In deze context ontstond een grote behoefte aan orde en gezag, en de beul representeerde dit verlangen:
“De getrainde beul was het meest onontbeerlijke instrument voor de gevestigde autoriteiten om de angst van hun onderdanen voor aanvallen door wettelozen te bezweren, en om een idee van gerechtigheid te introduceren in een maatschappij waarin iedereen wist dat de meest gevaarlijke criminelen nooit gepakt of gestraft zouden worden.” (45)
Leerschool
Frantz leerde het beulsvak van zijn vader Heinrich, die eerst houthakker en vogeljager was geweest in het stadje Hof. Vader viel echter in ongenade en werd veroordeeld om het eerloze beroep van beul te gaan uitoefenen. Dit leidde tot grote minachting van zijn directe omgeving (buren en familie) in het stadje. ‘Scherprechters’ werden nog steeds beschouwd als dubieuze, gevaarlijke figuren van wie je afstand hield. Ook Frantz zou dit in zijn leven merken.
Het sluitstuk van de training van Frantz waren executies met een fraai gedecoreerd executiezwaard. Frantz noteerde in 1573 met enige trots in zijn dagboek: “Eerste executie met het zwaard in Neurenberg, ‘met het slachtoffer staand.” (79)
Rituele uitlaatklep
De soorten executies die Frantz daarna – eerst als beulsgezel en later als meester – in diverse plaatsen in het Heilige Roomse Rijk uitvoerde – liepen uiteen. Zijn eerste executie als gezel was het radbraken van een veroordeelde. Dit was een langdurig procedé, dat begon met het wegrukken van het vlees van slachtoffers met een hete tang en uitliep op het stukslaan van het lichaam. Emotioneel en fysiek vergde deze wrede doodstraf veel van de beul:
“Deze wijze van terechtstellen, die vooral werd toegepast bij notoire bandieten en moordenaars was in feite een openbare foltering, vergelijkbaar met het veel beruchtere – en zeldzamere – vierendelen (…) het zeer publieke radbraken diende als rituele uitlaatklep voor de woede van de gemeenschap en als een vreselijke waarschuwing voor lieden met moordzuchtige neigingen.” (83)

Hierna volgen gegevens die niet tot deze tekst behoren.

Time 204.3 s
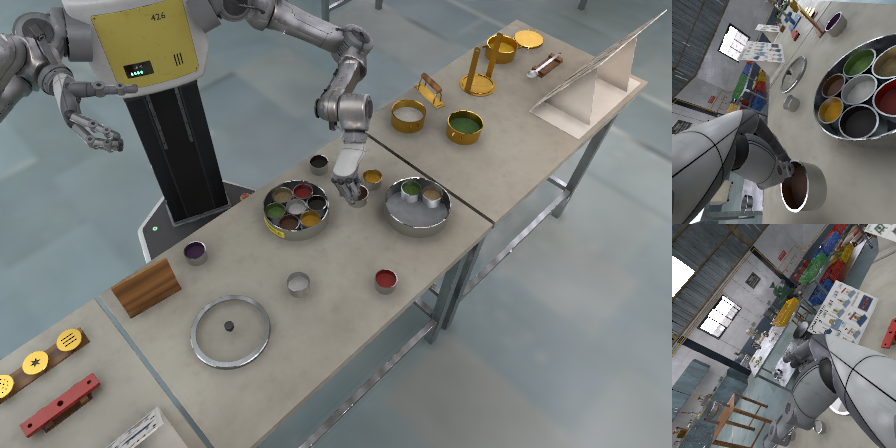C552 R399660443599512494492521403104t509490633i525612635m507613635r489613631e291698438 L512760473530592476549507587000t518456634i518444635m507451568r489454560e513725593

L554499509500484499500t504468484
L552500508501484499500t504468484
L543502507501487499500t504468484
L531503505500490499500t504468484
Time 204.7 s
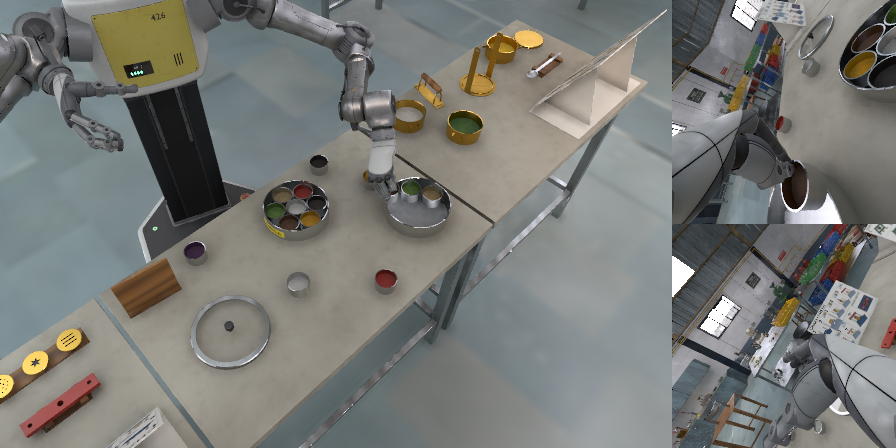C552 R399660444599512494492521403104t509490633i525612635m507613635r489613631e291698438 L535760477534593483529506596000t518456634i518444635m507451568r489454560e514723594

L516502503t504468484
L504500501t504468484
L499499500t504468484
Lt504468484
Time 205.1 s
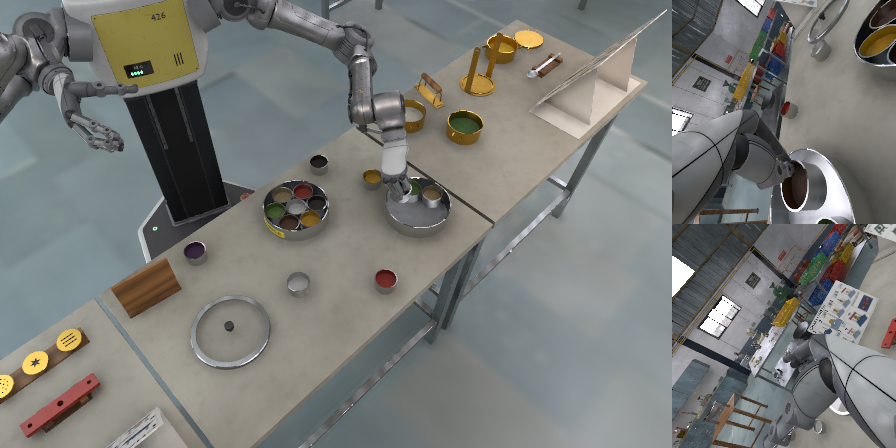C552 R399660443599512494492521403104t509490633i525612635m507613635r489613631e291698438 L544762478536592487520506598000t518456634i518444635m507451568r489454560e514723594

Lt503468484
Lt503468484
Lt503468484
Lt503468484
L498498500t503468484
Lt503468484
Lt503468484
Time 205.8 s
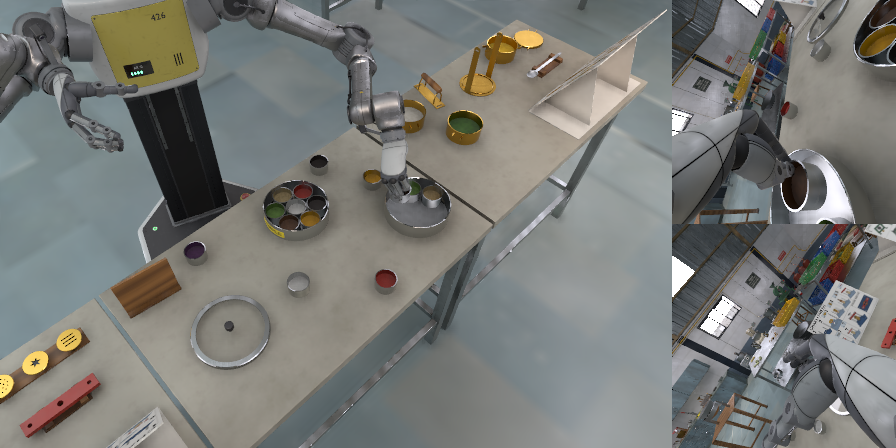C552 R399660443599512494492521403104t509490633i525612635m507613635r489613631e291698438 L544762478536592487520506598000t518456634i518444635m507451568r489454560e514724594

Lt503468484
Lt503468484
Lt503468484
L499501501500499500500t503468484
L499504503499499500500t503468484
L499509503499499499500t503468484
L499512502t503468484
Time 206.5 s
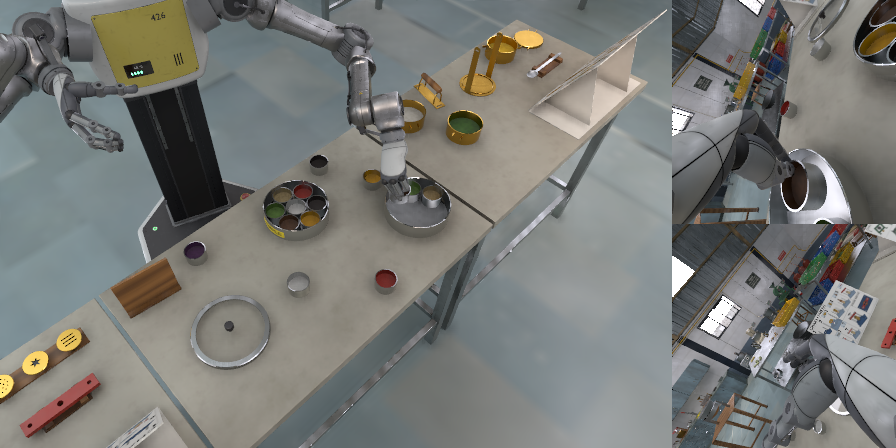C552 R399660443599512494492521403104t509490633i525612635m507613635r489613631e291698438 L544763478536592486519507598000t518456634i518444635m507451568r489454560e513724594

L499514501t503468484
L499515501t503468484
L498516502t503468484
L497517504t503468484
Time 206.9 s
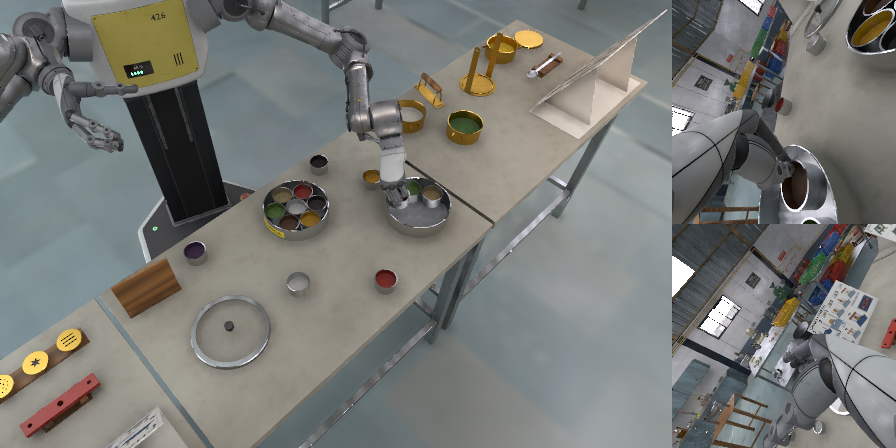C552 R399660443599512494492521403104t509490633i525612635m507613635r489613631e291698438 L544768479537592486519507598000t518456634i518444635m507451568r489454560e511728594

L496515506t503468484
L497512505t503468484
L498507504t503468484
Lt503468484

Verder dienden terdoodbrenging als onderstreping van de goddelijke en wereldlijke autoriteit van wetten.
Harrington beschrijft uiteraard, op basis van het dagboek, de nodige executies die Frantz uitvoerde, variërend van ophangingen, verdrinkingen, de brandstapel en vierendelen. Onthoofdingen met het zwaard waren Frantz favoriete executiemethode, omdat deze aanpak snel het einde betekende. Frantz stond in de wijde omgeving bekend vanwege zijn professionele beheersing van deze executiemethode. Levend begraven, een straf die vrouwen kregen opgelegd voor kindermoord, hoefde Frantz niet uit te voeren, want deze straf was in Neurenberg in 1522 afgeschaft.
Toen Frantz in 1634 overleed, was het aantal executies in het Heilige Roomse Rijk al drastisch afgenomen. Door de opkomst van tucht- en werkhuizen liep ook het aantal executies voor niet-gewelddadige misdrijven als diefstallen sterk terug, en dit proces ging in de daaropvolgende decennia door:
“Rond 1700 was het aantal executies in Duitse gebieden gedaald tot een vijfde van wat het een eeuw eerder, een afname die nog scherper wordt als de zeventiende-eeuwse heksenprocessen worden meegerekend, die inmiddels verleden tijd waren.” (304)
Slot
Harrington heeft een heerlijk en boeiend boek geschreven, dat de lezer terugbrengt in de wereld van leven en dood van de vroegmoderne tijd. Hij is erin geslaagd om de beul niet neer te zetten als een macaber type uit een weerzinwekkend tijdperk. Door Frantz Schmidt te plaatsen in de context van zijn tijd, krijgt de vroegmoderne beul zo een menselijk gezicht. Frantz deed zijn werk – waartoe hij veroordeeld was door machthebbers uit zijn omgeving – namelijk lang niet altijd met plezier.